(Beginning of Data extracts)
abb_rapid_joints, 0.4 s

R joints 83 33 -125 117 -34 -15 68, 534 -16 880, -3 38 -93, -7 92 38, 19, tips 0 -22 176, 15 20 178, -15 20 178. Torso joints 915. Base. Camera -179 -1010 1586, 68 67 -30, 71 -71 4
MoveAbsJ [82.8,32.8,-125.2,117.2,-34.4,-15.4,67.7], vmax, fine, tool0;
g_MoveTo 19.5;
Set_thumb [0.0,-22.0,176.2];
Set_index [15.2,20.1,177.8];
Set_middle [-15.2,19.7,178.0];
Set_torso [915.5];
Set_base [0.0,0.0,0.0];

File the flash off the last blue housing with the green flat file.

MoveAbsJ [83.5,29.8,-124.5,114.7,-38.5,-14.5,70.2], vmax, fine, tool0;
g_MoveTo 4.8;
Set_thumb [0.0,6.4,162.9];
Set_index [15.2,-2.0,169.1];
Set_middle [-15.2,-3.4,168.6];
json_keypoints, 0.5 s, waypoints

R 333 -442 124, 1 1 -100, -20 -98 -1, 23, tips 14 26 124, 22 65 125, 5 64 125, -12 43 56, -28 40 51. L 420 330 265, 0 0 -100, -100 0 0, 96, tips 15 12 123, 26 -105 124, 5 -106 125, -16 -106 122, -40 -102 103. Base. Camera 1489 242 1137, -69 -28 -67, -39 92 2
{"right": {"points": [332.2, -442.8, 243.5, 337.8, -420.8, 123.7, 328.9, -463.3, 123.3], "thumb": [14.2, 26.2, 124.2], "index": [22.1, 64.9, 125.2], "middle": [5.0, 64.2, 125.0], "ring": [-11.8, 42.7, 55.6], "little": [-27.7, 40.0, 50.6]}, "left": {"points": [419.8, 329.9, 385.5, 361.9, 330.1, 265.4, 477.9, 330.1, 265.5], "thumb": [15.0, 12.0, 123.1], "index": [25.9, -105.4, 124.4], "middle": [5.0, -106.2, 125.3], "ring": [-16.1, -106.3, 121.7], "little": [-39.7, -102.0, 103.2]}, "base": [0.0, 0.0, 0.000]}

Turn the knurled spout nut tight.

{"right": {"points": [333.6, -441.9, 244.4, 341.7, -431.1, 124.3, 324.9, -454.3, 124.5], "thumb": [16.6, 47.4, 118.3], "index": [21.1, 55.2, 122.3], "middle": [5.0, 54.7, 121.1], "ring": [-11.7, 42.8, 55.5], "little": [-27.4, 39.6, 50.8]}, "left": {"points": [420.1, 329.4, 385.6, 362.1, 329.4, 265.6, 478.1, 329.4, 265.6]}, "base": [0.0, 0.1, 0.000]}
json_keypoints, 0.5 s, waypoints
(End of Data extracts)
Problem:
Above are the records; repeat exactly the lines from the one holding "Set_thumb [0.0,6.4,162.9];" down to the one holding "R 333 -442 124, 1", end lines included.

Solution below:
Set_thumb [0.0,6.4,162.9];
Set_index [15.2,-2.0,169.1];
Set_middle [-15.2,-3.4,168.6];
json_keypoints, 0.5 s, waypoints

R 333 -442 124, 1 1 -100, -20 -98 -1, 23, tips 14 26 124, 22 65 125, 5 64 125, -12 43 56, -28 40 51. L 420 330 265, 0 0 -100, -100 0 0, 96, tips 15 12 123, 26 -105 124, 5 -106 125, -16 -106 122, -40 -102 103. Base. Camera 1489 242 1137, -69 -28 -67, -39 92 2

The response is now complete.